You should be able to look in the multierror by using errors.As I think. Something like this (untested)

@@ -1167,8 +1167,8 @@ func (f *ftpReadCloser) Close() error {
 	// mask the error if it was caused by a premature close
 	// NB StatusAboutToSend is to work around a bug in pureftpd
 	// See: https://github.com/rclone/rclone/issues/3445#issuecomment-521654257
-	switch errX := err.(type) {
-	case *textproto.Error:
+	var errX *textproto.Error
+	if errors.As(err, &errX) {
 		switch errX.Code {
 		case ftp.StatusTransfertAborted, ftp.StatusFileUnavailable, ftp.StatusAboutToSend:
 			err = nil

PS Looked through the ftp backend code and there is another place we are using errors.As and lots of places we aren't. We should probably use it everywhere. It would be easy enough to factor into a function

// Return a *textproto.Error if err contains one or nil otherwise
func textprotoError(err error) (errX *textproto.Error) {
    if errors.As(err, &errX) {
        return errX
    }
    return nil
}

Then use it like

if errX := textprotoErr(err); errX != nil {
// do stuff with errX
}

That looks a promising fix, nice

Do you want to make a PR for this?

Yes, it shouldn't take too long to fix as there are only 8 occurrences in the code

Thank you.

Also did you see [FTP] torrent file copy fails · Issue #6793 · rclone/rclone · GitHub which looks very similar. The op reports that 1.62 no longer connects also which is odd.

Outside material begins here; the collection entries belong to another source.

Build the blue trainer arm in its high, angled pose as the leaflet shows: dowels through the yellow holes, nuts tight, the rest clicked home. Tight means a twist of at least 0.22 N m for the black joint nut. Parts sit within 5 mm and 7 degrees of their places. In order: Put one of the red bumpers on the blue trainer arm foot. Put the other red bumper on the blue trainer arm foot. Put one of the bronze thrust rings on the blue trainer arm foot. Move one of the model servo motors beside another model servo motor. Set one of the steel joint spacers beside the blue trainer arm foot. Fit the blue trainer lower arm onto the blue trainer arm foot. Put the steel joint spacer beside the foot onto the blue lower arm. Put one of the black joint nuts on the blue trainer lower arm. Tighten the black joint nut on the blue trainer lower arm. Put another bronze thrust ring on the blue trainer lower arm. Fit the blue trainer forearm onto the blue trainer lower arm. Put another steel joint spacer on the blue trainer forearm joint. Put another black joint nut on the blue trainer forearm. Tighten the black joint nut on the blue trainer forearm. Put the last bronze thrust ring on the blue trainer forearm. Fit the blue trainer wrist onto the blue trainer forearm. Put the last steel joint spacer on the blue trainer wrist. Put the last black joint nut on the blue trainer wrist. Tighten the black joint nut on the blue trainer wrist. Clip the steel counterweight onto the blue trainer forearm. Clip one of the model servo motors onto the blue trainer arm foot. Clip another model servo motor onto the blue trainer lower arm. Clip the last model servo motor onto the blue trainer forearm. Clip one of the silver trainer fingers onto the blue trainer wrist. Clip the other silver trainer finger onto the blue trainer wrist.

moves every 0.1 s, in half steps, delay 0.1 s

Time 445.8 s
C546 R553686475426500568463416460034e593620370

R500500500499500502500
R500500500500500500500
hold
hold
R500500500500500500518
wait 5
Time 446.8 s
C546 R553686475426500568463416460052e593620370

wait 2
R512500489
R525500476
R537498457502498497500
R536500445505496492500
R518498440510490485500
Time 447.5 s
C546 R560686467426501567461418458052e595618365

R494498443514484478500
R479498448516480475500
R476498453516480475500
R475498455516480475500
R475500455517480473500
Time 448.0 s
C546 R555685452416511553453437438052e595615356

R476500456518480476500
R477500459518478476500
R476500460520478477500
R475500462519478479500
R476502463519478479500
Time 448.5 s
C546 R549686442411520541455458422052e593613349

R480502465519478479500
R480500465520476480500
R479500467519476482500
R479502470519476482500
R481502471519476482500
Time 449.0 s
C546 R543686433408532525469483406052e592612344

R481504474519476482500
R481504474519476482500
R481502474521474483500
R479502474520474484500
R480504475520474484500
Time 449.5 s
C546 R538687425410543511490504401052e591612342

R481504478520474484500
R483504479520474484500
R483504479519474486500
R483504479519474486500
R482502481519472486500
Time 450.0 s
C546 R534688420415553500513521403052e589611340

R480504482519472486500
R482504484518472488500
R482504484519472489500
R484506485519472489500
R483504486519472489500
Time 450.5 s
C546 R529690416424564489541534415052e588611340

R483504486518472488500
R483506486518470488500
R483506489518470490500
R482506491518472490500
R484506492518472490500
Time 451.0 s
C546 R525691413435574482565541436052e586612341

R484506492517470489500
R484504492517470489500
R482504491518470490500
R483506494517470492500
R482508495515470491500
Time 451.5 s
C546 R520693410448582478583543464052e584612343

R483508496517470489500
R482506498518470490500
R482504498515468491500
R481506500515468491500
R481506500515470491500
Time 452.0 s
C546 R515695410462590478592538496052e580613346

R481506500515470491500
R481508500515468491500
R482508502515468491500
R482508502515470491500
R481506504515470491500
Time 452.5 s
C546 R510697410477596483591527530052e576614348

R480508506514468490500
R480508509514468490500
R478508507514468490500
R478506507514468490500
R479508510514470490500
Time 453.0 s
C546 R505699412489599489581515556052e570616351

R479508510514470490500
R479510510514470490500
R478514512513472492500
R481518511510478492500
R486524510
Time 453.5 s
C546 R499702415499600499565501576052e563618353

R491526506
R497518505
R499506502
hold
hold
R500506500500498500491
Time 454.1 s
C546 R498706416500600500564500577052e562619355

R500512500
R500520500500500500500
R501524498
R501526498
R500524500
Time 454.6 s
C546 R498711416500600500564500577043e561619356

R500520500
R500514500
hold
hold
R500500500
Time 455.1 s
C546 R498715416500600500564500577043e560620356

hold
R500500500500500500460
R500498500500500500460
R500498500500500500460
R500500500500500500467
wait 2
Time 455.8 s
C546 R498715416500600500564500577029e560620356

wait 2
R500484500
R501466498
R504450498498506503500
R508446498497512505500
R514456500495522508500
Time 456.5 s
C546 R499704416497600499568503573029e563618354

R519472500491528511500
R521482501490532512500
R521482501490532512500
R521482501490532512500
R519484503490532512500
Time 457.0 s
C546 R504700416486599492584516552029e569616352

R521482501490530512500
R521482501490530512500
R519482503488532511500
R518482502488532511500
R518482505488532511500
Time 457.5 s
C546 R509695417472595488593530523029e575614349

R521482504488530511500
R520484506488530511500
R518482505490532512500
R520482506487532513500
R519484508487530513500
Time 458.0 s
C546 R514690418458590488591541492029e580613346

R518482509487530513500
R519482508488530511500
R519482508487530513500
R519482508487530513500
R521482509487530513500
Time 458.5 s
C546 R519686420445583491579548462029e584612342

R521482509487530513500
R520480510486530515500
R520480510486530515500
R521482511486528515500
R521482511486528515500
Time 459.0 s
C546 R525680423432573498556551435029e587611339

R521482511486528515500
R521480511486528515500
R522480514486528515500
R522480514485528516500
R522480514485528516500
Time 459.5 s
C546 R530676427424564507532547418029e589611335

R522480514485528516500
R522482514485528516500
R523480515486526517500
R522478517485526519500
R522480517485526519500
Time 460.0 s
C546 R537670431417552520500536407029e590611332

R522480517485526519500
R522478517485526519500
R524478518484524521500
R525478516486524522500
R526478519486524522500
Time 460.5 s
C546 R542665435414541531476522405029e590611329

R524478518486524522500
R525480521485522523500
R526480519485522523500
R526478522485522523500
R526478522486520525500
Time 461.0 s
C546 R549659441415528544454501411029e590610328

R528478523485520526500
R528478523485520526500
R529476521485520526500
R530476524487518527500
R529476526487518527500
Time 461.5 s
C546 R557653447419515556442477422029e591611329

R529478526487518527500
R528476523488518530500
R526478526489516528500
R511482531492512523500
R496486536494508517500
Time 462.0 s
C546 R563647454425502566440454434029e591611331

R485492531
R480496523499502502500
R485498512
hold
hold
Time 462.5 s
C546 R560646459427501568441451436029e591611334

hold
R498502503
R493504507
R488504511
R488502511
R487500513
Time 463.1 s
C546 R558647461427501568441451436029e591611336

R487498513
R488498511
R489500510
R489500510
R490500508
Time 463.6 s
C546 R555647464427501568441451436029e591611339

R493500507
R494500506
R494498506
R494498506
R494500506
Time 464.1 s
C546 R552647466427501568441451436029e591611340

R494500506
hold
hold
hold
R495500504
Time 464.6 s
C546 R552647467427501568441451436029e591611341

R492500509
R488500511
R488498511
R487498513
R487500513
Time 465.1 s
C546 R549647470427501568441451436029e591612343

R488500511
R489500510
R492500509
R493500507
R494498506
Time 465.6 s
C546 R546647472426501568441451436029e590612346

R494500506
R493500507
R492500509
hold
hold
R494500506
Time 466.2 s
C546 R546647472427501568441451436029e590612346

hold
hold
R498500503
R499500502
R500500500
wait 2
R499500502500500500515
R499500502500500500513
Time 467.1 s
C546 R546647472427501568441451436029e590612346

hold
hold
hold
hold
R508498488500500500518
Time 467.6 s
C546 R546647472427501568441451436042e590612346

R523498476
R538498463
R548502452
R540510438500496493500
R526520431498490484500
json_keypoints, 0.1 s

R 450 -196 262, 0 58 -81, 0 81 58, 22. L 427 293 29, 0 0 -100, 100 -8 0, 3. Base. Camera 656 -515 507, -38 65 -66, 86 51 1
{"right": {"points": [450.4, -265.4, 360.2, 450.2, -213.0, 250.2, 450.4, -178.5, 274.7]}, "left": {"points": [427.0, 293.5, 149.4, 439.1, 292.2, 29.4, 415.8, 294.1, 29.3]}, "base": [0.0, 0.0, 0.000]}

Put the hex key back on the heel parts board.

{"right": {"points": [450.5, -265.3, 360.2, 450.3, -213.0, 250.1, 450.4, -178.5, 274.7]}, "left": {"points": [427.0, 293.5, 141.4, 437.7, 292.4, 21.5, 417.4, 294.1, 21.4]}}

This definitively fixes the 426 error on that issue, but I don't think it fixes the TLS error thing

edit: let's go ftp: properly extract `textproto.Error` from the errors returned by `github.com/jlaffaye/ftp` by Lesmiscore · Pull Request #6851 · rclone/rclone · GitHub

1 Like

Thank you - I've merged that now :slight_smile:

1 Like

This fix is released in v1.62.2 - thank you @Lesmiscore

It along with --ftp-disable-tls13 fixed #6793 which is great!

This topic was automatically closed 30 days after the last reply. New replies are no longer allowed.